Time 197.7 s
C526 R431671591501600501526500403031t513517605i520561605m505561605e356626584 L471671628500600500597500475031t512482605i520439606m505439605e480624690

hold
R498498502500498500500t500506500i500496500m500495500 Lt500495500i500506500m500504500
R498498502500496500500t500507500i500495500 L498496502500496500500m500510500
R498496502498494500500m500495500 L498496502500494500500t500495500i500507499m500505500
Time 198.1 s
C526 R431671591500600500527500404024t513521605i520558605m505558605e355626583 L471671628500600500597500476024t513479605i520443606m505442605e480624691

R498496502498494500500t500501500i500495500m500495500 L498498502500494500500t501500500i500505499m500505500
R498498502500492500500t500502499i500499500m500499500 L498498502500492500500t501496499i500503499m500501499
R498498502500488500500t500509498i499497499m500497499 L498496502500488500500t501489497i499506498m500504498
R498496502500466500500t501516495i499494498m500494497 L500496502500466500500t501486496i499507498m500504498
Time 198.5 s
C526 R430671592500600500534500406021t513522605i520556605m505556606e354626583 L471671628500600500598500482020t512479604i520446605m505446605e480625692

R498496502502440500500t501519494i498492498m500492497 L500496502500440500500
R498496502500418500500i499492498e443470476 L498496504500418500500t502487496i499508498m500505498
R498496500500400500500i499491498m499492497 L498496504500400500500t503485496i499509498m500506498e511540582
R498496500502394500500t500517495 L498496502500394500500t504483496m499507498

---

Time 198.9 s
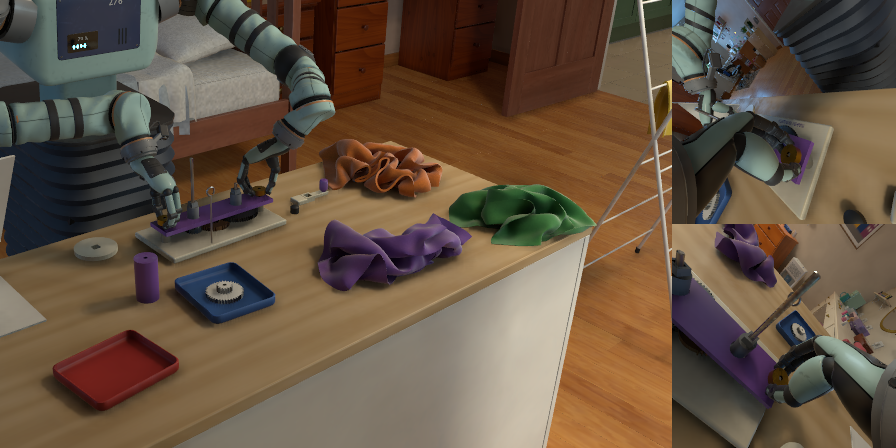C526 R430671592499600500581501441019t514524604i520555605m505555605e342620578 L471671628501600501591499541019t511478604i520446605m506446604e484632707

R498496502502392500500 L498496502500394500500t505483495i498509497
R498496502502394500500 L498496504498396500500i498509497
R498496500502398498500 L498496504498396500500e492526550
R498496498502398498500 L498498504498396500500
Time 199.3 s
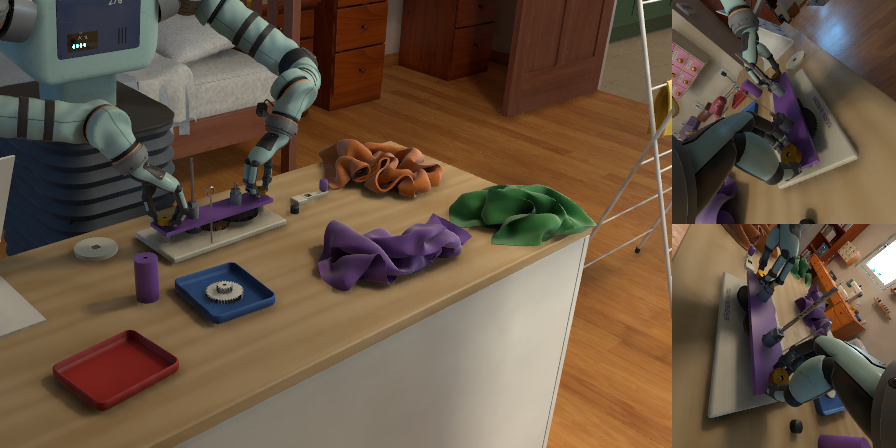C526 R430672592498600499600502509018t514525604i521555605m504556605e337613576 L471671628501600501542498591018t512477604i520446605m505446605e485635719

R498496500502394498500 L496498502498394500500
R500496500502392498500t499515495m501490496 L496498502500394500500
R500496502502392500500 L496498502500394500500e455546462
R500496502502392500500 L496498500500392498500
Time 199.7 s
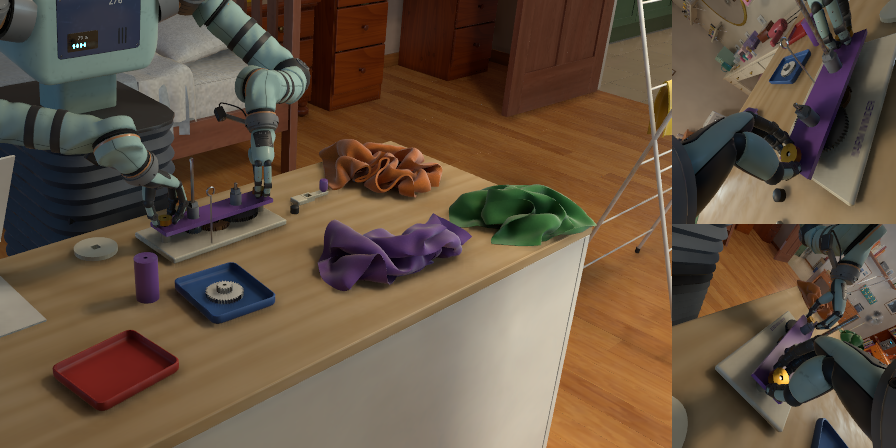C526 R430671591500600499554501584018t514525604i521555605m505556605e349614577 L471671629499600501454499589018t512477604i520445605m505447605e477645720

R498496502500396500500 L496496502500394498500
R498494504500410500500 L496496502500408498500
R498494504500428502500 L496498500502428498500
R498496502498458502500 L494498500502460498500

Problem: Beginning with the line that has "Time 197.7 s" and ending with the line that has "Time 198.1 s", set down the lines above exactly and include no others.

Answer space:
Time 197.7 s
C526 R431671591501600501526500403031t513517605i520561605m505561605e356626584 L471671628500600500597500475031t512482605i520439606m505439605e480624690

hold
R498498502500498500500t500506500i500496500m500495500 Lt500495500i500506500m500504500
R498498502500496500500t500507500i500495500 L498496502500496500500m500510500
R498496502498494500500m500495500 L498496502500494500500t500495500i500507499m500505500
Time 198.1 s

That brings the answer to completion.